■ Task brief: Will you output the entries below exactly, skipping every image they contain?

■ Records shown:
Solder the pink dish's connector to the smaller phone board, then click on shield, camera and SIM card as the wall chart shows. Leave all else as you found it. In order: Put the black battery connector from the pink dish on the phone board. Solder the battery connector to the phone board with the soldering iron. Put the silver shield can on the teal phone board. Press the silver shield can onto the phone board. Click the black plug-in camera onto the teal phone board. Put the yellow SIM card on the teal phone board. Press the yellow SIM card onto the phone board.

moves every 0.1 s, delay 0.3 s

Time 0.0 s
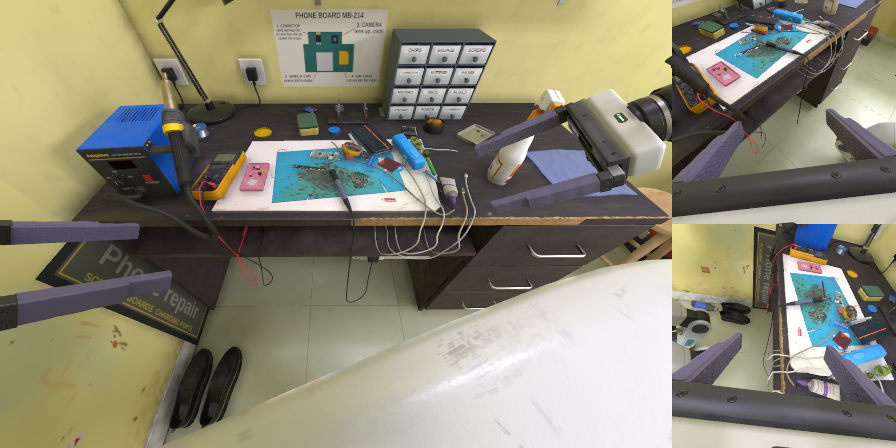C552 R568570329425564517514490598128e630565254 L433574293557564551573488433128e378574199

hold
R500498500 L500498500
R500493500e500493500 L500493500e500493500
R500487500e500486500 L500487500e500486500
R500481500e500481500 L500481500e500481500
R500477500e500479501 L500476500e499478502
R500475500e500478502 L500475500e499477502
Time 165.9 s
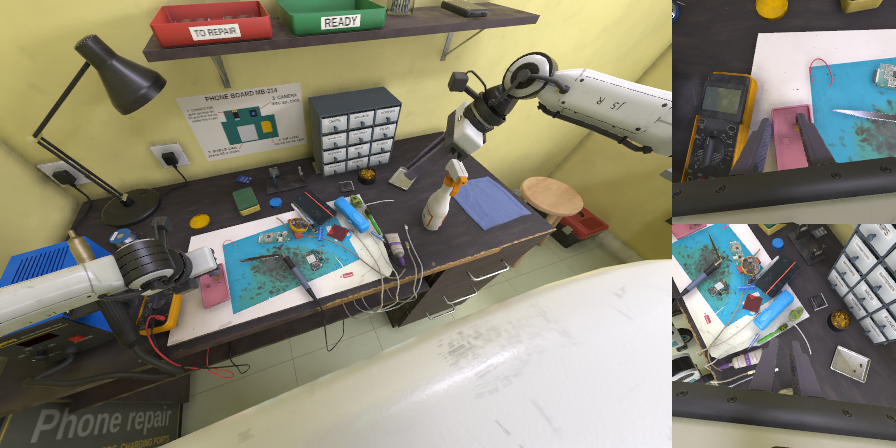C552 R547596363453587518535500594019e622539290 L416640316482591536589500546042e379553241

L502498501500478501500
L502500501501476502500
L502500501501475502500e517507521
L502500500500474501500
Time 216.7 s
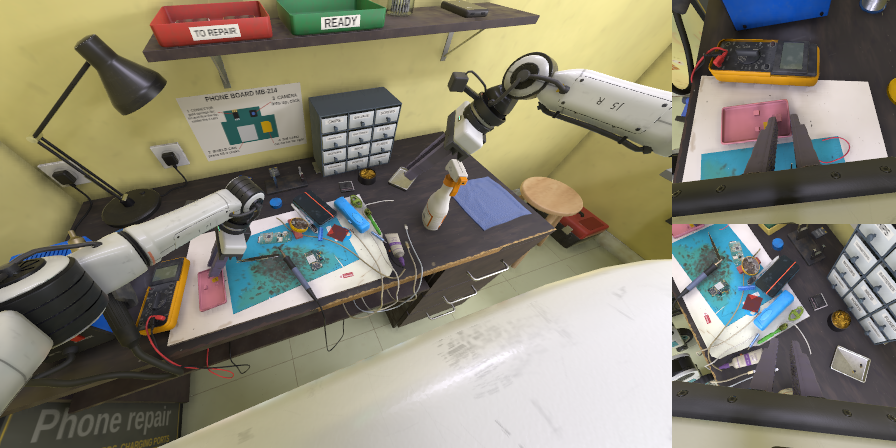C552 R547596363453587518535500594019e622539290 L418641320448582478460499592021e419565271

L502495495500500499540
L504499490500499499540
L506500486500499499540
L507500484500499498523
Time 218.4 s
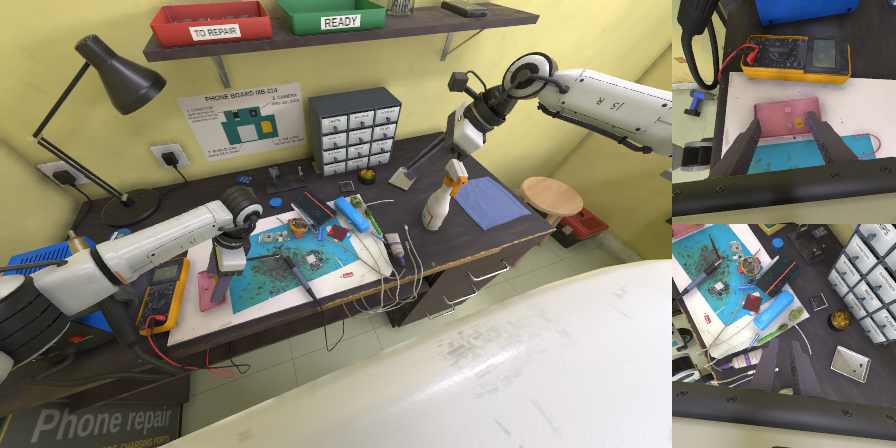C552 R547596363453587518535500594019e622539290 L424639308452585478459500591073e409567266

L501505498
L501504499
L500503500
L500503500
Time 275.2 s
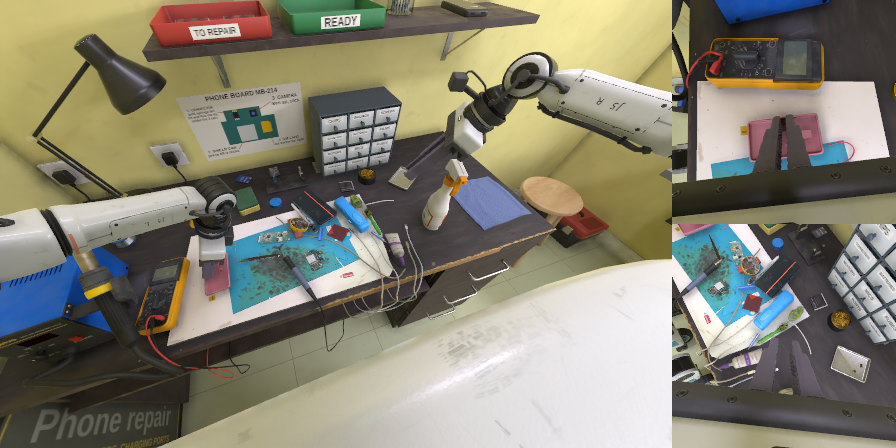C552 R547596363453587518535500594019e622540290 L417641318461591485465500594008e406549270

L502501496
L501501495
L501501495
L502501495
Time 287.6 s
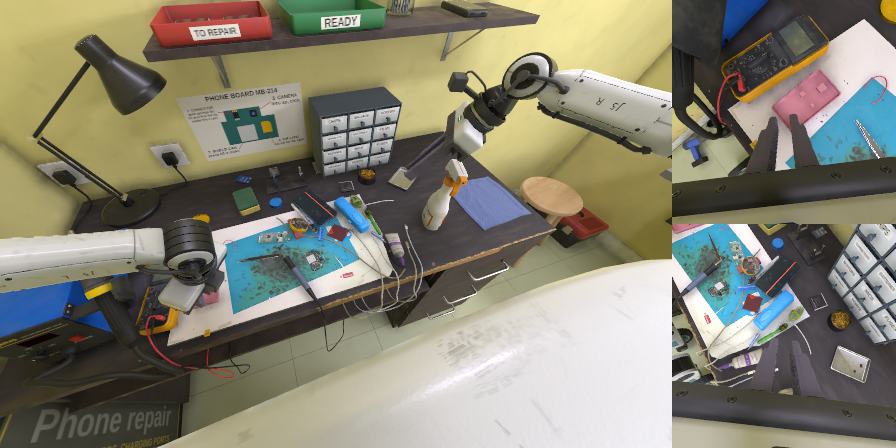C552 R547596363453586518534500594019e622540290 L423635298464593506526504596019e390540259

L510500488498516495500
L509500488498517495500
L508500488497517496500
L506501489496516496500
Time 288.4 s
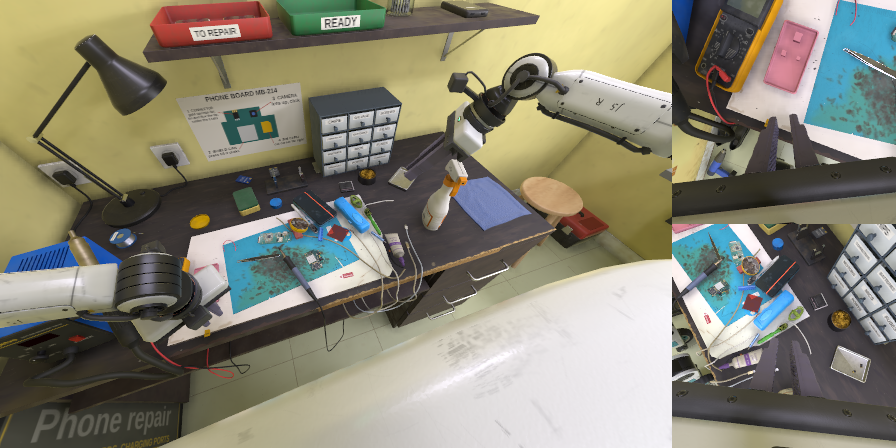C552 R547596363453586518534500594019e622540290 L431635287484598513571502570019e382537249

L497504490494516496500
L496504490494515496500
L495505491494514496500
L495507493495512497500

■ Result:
Solder the pink dish's connector to the smaller phone board, then click on shield, camera and SIM card as the wall chart shows. Leave all else as you found it. In order: Put the black battery connector from the pink dish on the phone board. Solder the battery connector to the phone board with the soldering iron. Put the silver shield can on the teal phone board. Press the silver shield can onto the phone board. Click the black plug-in camera onto the teal phone board. Put the yellow SIM card on the teal phone board. Press the yellow SIM card onto the phone board.

moves every 0.1 s, delay 0.3 s

Time 0.0 s
C552 R568570329425564517514490598128e630565254 L433574293557564551573488433128e378574199

hold
R500498500 L500498500
R500493500e500493500 L500493500e500493500
R500487500e500486500 L500487500e500486500
R500481500e500481500 L500481500e500481500
R500477500e500479501 L500476500e499478502
R500475500e500478502 L500475500e499477502
Time 165.9 s
C552 R547596363453587518535500594019e622539290 L416640316482591536589500546042e379553241

L502498501500478501500
L502500501501476502500
L502500501501475502500e517507521
L502500500500474501500
Time 216.7 s
C552 R547596363453587518535500594019e622539290 L418641320448582478460499592021e419565271

L502495495500500499540
L504499490500499499540
L506500486500499499540
L507500484500499498523
Time 218.4 s
C552 R547596363453587518535500594019e622539290 L424639308452585478459500591073e409567266

L501505498
L501504499
L500503500
L500503500
Time 275.2 s
C552 R547596363453587518535500594019e622540290 L417641318461591485465500594008e406549270

L502501496
L501501495
L501501495
L502501495
Time 287.6 s
C552 R547596363453586518534500594019e622540290 L423635298464593506526504596019e390540259

L510500488498516495500
L509500488498517495500
L508500488497517496500
L506501489496516496500
Time 288.4 s
C552 R547596363453586518534500594019e622540290 L431635287484598513571502570019e382537249

L497504490494516496500
L496504490494515496500
L495505491494514496500
L495507493495512497500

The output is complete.